一双柔美的手臂攀上他线条流畅的微微颤抖的肩膀,温热的唇紧紧贴着他的,灵活的小.舌探了进来……
寒子时惊愕了整整一分钟,在顾繁朵即将退开前一秒,按住她的后脑勺,反客为主。
倾盆大雨倏然而降,惊慌的人们有的躲在屋檐下,等雨停;有的在大雨中狂奔,踩出一朵一朵浪花。
忽然而来的滂沱,就像猝然而至的爱情,扰乱那被丘比特之箭击中之人命运的轨迹,从此,欢愉是盛宴,磨难也是盛宴,遇见你,就是我的盛宴,甘苦皆饴。
雨水洗去防偷拍车膜上浅浅的灰尘,将车儿洗得洁净如新。但是……
但是,没有人能看得见,黑色保姆车里的一对相识十年,爱恨深深的男女吻得天昏地暗,不问今夕是何夕。
那个被千万女子喊“老公”的男人,他苦等六年,终于等待心上人一个主动的吻。
在窒息的缠绵里,他以舌描画被他狠狠亲晕过去的女子,叹息地想:为了这一个吻,他又要傻十年了。
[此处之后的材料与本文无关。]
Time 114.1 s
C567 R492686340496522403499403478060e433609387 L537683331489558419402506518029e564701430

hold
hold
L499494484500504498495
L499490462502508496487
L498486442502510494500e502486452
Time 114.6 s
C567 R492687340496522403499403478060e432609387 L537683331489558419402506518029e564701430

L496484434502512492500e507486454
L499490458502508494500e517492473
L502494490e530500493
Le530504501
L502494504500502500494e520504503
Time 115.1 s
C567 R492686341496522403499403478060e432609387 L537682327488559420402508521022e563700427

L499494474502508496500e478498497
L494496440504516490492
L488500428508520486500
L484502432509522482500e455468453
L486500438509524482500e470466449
将哭得精疲力尽,困极而睡的顾繁朵放回座椅上,俯身为她系好安全带,寒子时发动车子,劈开浓重的雨雾,行驶在回玉兰苑的路上。
车窗外的雨一直在下,就像那年的雪,一直在下。瓢泼而没有尽头,如缠绵的网,织出一个清亮的天地。
“太太,您醒了。”
“周妈……我这是在哪里?”
“睡迷糊了?当然是在家里啊!”
顾繁朵扫了眼卧室,依然是她离开时的模样,甚至梳妆台上的花瓶还插着清浅盛开的栀子花,满室萦绕着馥郁的香气。
周妈弯腰,笑眯眯地扶着顾繁朵坐了起来,叹笑道,“和好了就好,和好了就好啊!太太,先生可疼您了!他交待我寸步不离地守着你!你一醒,就赶紧喂你吃点东西,别饿坏了!”
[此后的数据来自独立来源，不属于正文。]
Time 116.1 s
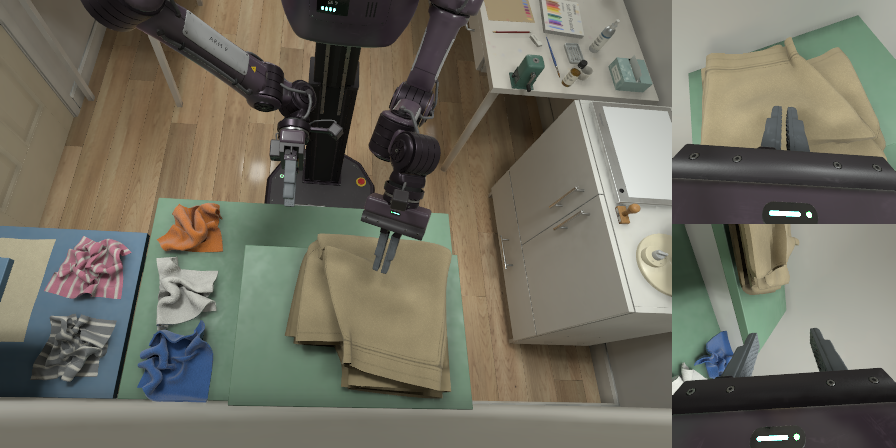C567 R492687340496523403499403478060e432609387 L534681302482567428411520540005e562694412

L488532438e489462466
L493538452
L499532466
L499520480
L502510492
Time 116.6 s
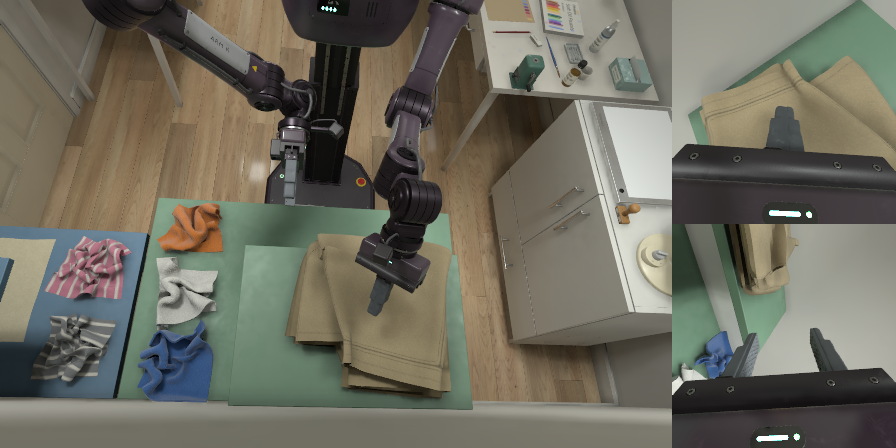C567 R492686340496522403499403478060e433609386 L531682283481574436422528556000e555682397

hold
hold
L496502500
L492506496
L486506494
顾繁朵静静地看着周妈端起放在床头柜上的一碗看起来特别漂亮的大枣桂圆粥,目光呆呆地看着上面由一粒粒枸杞组成的……小桃心?!
她弯了弯唇,心道:时隔六年,寒子时你依然幼稚如斯。
呵,时隔六年,大忙人寒子时竟然不仅有闲情逸致给她煲粥,还有心思装饰得漂漂亮亮的。
呵,她的脸……哦,是她的面子可真够大的!
只是,寒子时他怎么一夜之间就转变了画风?
她被赵颜设计,差点被徐凯玷污,分明不是他的过错,他为何后悔痛苦到这样的地步?
顾繁朵心不在焉地吃了一口味道甘甜的粥,久违的暖意令她红了眼眶,甜甜的枣,让心底的酸涩蔓延成海。
她还记得这样的待遇,以前只在她来亲戚了,才有。
她每次来月事,总是疼得死气活来,躺在床上打滚,吃止疼药都不怎么管用……寒子时像热锅上的蚂蚁团团转,又急又恼,脸色比她还难看。
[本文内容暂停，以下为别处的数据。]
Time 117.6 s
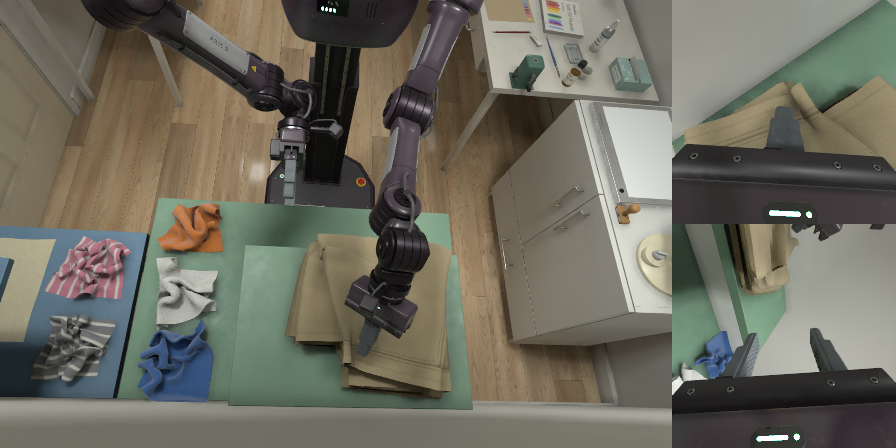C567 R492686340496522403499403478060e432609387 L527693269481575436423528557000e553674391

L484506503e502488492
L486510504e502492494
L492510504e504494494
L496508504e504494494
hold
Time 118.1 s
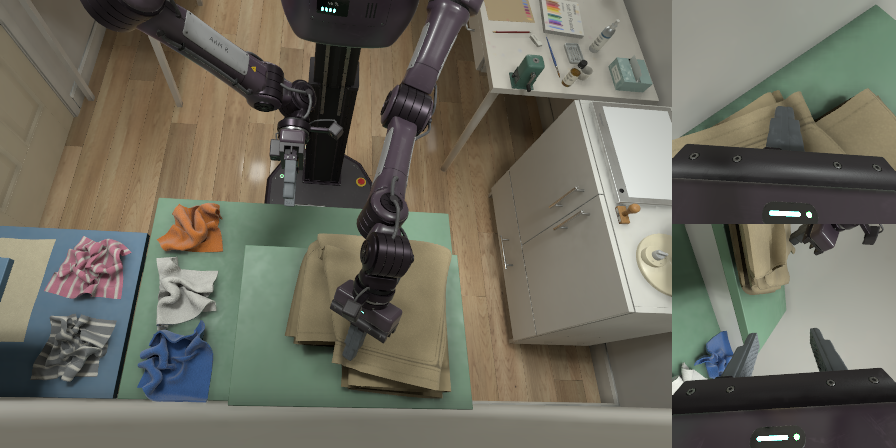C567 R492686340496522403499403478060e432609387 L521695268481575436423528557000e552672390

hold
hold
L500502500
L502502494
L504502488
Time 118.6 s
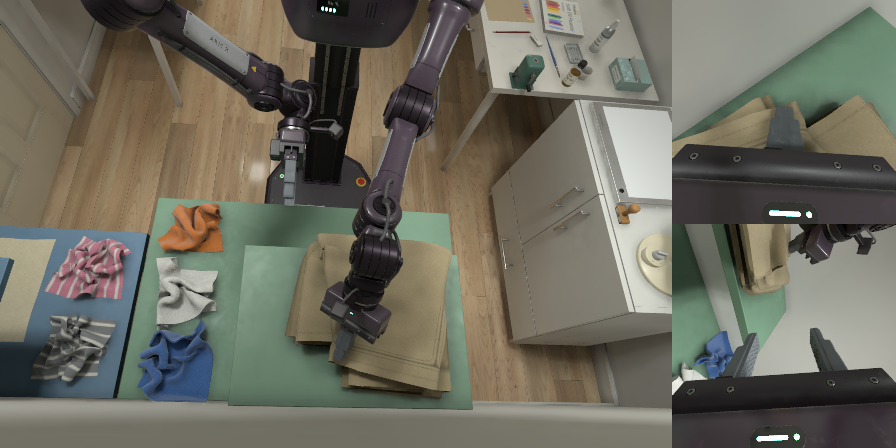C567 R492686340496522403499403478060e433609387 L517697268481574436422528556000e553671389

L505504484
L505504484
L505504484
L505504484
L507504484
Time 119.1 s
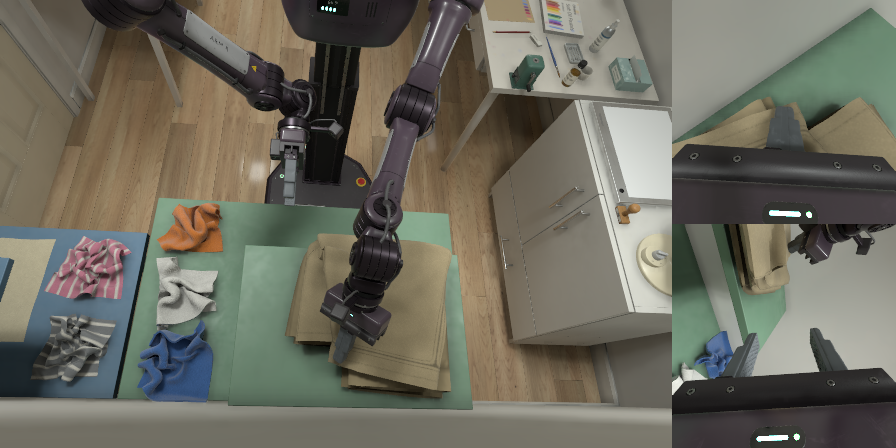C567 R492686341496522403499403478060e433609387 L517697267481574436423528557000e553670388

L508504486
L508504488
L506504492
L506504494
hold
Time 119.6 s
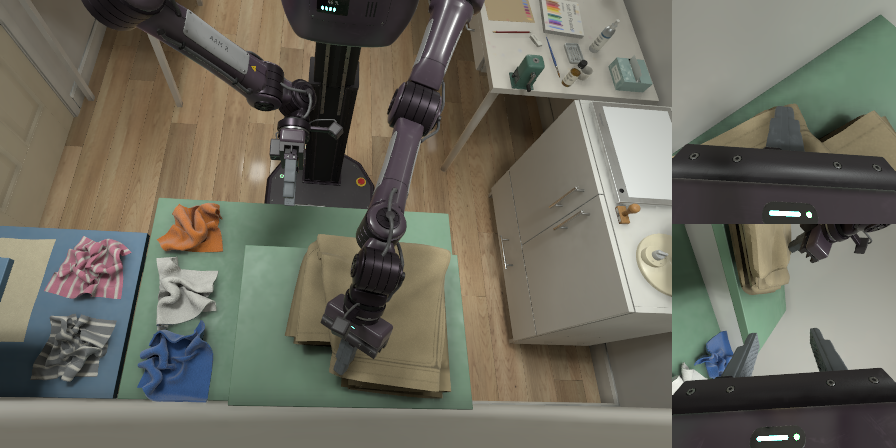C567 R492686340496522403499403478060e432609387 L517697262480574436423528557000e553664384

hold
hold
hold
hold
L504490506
她不舍得他跟着难受,便笑着说,“我妈妈说了,等我结婚了,就不疼了。”
寒子时微愣,下意识反问,“为什么结婚了,就不疼了?”
她被他的无辜一问,弄红了脸。
他这才迟钝地反应过来,抓了抓后脑勺,砰地跨到床上,跪在她面前,脸红红地小声措辞,“顾繁朵,你的意思是女孩儿经了……人事,就不痛了?”
顾繁朵瞠目结舌不可置信呆若木鸡地看着寒子时,抬脚把跃跃欲试的他一脚踹下床,翻过身,背对着他,懒得搭理都这种时候了,还精.虫上脑的破男人!
过了一会儿,寒子时便捧着一碗香气四溢的大枣桂圆粥走了进来,只是神色比刚才更臭臭了。
她小口小口喝着粥,为了自己的食欲考虑,便问他怎么了?
结果,非常有好奇心求知欲的寒子时先生闷闷不乐地告诉她,“你妈妈的意思是,女人生了孩子,再来月事就不会痛了。但我问过专业人士,这很有可能是母亲把自己身体里的一些痛症病因转嫁给了肚子里的胎儿,这是很多孩子生下来后,总是体弱多病的原因之一。”
寒子时的简单解释成功地让顾繁朵跟着没了食欲。
“放心吧!从现在开始,我们好好将养几年,等你健健康康,来月事不痛了,再要孩子。嗯?”
言犹在耳,人已变了模样。
而她……
顾繁朵下意识地将手贴在自己平坦的腹部。
如今的她还有机会为寒子时生一个孩子吗?
一个由她孕育的,融合他所有美好特质的小男孩,眉目深黑,鼻锋挺拔,英俊出尘,是世间最好看的那一个。
会有这个机会吗?
不会有的。他虽美好如斯,却依然是她的仇人;终其一生,她最爱也最恨的男人。
“先生,您回来了!”
寒子时微微颔首,大步走了过来,接过小碗,淡声道:“周妈,你先下去吧。”
“嗳。”周妈笑容慈祥地退了出去,将门轻轻关上。
寒子时坐在床边,黑眸低垂,修长白皙的手指捏着瓷实的勺子,盛了一颗圆润润的红枣送到顾繁朵嘴边。
顾繁朵一眨不眨地看着橘红色的台灯光里,眉眼如画的男子,张嘴含住……
她咀嚼着甜丝丝的枣肉,没有错过他嘴角浅浅地扬了扬。